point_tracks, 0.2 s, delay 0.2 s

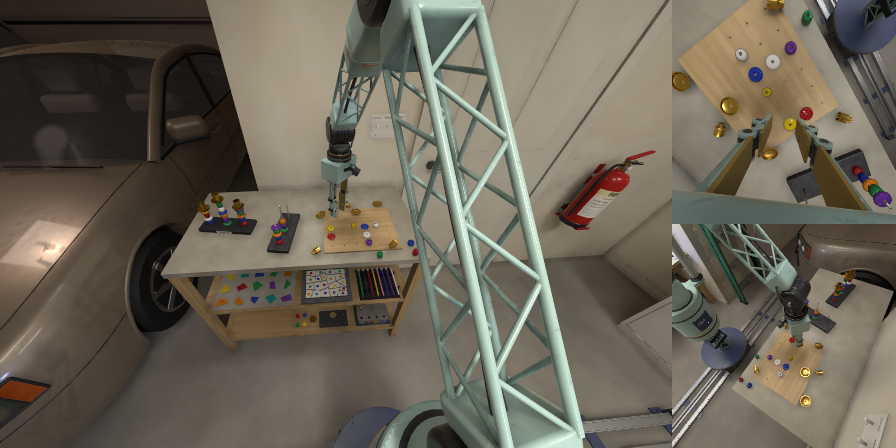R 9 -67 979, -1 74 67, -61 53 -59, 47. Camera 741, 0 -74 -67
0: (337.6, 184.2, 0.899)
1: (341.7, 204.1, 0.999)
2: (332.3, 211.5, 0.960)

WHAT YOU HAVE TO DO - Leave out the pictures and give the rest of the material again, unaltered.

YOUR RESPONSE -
point_tracks, 0.2 s, delay 0.2 s

R 9 -67 979, -1 74 67, -61 53 -59, 47. Camera 741, 0 -74 -67
0: (337.6, 184.2, 0.899)
1: (341.7, 204.1, 0.999)
2: (332.3, 211.5, 0.960)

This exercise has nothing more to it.